Your work in networked/citizen/collaborative journalism.
My main contribution to citizen journalism thus far has been through AirCongress LLC, the publishing company I founded in November 2006. My Web site, AirCongress.com, serves as a portal to user-generated audio and video content of, by and about Congress. The goal is to give people interested primarily in federal policy issues and politics one convenient place to go for the latest news.
While I write the blog entries, the site really is driven by the content created by lawmakers, candidates, government agencies, advocacy groups, think tanks, media organizations and, last but not least, citizen journalists. I created the site to corral all of that great content into one place so it’s easier for people to access the best audio and video without visiting dozens of Web sites. Via the “Podcast Of The Week” and “Producer’s Picks” features, I narrow the content even further, using journalistic instincts honed over nearly 17 years in Washington to highlight the stories that strike me as most newsworthy and interesting.

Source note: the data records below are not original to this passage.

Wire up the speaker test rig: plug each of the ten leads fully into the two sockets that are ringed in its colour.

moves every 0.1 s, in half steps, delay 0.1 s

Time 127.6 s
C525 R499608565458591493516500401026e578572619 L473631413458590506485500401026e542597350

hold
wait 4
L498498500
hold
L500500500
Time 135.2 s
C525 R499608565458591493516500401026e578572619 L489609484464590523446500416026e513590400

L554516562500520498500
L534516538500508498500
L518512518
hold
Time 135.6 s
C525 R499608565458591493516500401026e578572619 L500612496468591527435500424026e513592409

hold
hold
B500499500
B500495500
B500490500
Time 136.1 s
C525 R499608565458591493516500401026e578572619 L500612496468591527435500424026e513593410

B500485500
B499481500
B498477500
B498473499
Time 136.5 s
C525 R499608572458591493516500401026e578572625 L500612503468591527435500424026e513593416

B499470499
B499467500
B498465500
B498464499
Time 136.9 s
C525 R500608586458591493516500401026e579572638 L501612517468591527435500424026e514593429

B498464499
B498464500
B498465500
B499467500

I currently work full time as the editor of National Journal’s Technology Daily, and my work there prompted me to start Beltway Blogroll, a blog that tracks the impact of blogs on politics, policy and the media. I’ve been covering the citizen journalism world for a few years now and have spoken about the subject at various events.
What are your goals?
Ultimately, I hope to find a way to feature more citizen journalism on AirCongress. For instance, I envision bloggers from across the country interviewing their local congressmen or political candidates and contributing content to the site. I’d also like to use the site as a venue for getting future journalists (citizen or professional) some nuts-and-bolts experience in covering Washington.
I’ve had preliminary discussions with BlogTalkRadio about how AirCongress and BTR might work together, and I am eager to pursue content and/or business partnerships with innovators in the new media field.
Notable achievements?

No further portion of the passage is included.